Delle quattro, la Sinfonia in Re minore è senza dubbio la più sperimentale e ai nostri occhi moderna.
Sul frontespizio della partitura Schumann indicò che il lavoro consisteva di Introduzione, Allegro, Romanza, Scherzo e Finale “in un solo movimento”; al tempo della revisione, in parte correggendosi, pensò di introdurre il titolo “Fantasia sinfonica”, che gli sembrava più adatto a un’opera tutta contesta di legami tematici tra un movimento e l’altro e senza interruzione fra gli stessi: un po’ come aveva fatto Mendelssohn nella sua Sinfonia n. 3 “Scozzese” (1842).

Robert Schumann

Per il resto la revisione si appuntò soprattutto sulla strumentazione, rinvigorendola e, secondo alcuni, appesantendola.

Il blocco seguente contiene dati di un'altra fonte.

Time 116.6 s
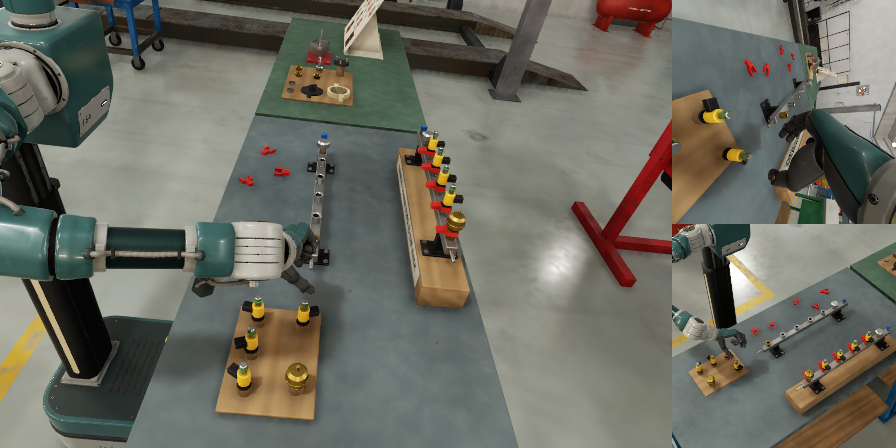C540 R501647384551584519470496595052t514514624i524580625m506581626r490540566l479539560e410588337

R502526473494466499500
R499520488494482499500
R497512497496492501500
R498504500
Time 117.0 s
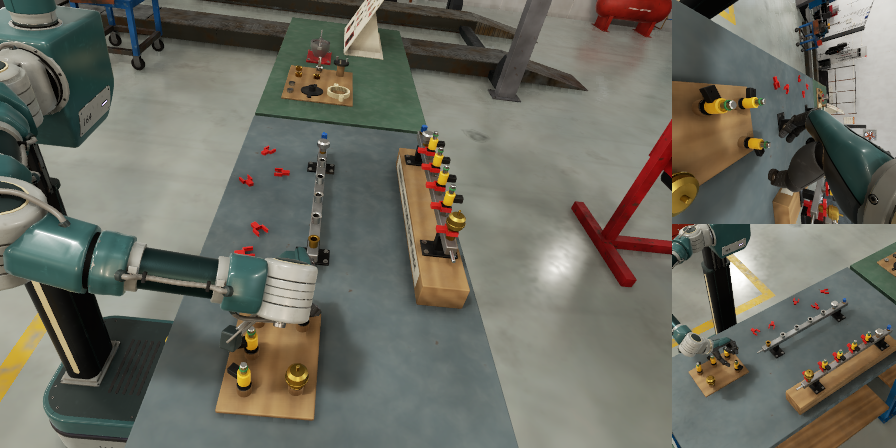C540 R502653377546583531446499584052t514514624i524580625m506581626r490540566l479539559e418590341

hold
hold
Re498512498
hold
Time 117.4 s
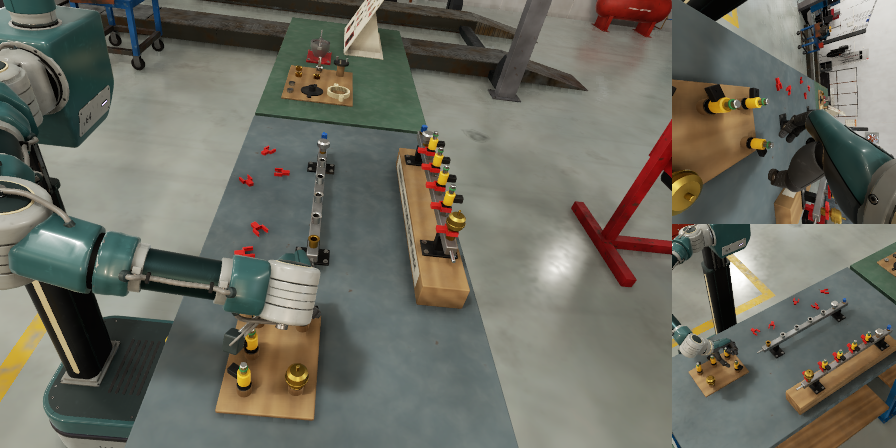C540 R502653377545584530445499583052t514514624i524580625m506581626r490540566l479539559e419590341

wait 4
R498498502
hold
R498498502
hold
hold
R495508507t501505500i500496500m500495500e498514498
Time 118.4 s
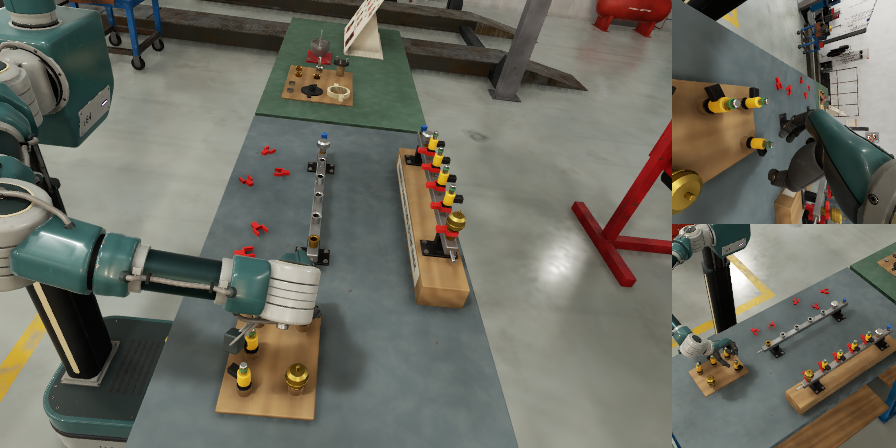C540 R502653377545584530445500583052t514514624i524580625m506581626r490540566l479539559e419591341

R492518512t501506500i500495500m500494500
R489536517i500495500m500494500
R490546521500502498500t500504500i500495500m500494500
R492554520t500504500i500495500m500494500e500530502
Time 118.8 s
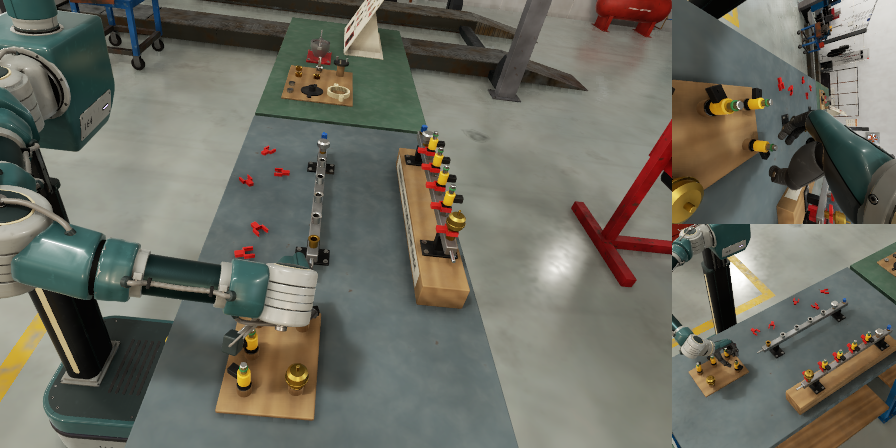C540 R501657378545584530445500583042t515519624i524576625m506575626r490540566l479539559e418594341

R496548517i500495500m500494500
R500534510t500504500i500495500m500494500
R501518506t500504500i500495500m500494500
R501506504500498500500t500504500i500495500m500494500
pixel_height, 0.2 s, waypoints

Le presunte inefficienze e debolezze di Schumann come orchestratore furono denunciate dalla critica già lui vivente (e non solo dalla critica: l’ammiratore Brahms ne condivideva molte riserve, e Mahler ritenne addirittura necessario intervenire sull’orchestrazione); oggi ci paiono non soltanto tratti idiomatici del linguaggio schumanniano ma anche una conquista che avrebbe lasciato un’impronta: nella Quarta, soprattutto nella concezione della prima versione originale.

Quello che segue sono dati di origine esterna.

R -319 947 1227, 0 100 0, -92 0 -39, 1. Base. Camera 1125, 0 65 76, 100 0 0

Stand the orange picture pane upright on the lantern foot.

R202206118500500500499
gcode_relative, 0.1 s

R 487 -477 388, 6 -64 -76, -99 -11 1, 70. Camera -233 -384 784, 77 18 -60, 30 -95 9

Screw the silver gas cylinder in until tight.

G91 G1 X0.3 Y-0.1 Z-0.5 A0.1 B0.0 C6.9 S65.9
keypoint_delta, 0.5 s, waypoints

1. Moderatamente lento, Vivace

L’intero primo movimento si basa sullo sviluppo di una frase tematica esposta nell’Introduzione (Moderatamente lento) da violini secondi, viole e fagotti su un pedale sospeso di dominante e poi estesa a tutta l’orchestra con densità
polifonica. E’ una frase aperta e distesa, che procede per gradi congiunti con pensosa gravità, impennandosi poi nei primi violini in un inciso più mosso, che attraverso uno “stringendo” conduce direttamente al tempo Vivace: è questo inciso (quartine di semicrome alternativamente staccate e legate) a costituire il materiale tematico di tutto il movimento. Più che di un tema nel senso classico, si tratta di una figura aperta, slanciata e piena di energia, resa ancora più dinamica dalle sincopi e suscettibile di continue, minute variazioni. Essa occupa tutta l’esposizione.
Nello sviluppo, che presenta accenni di trattamento fugato, le viene contrapposta una linea melodica di marcata contabilità e dolcezza, che attenua ma non interrompe la foga di una corsa che sembra, nel suo anelito, non doversi fermare mai.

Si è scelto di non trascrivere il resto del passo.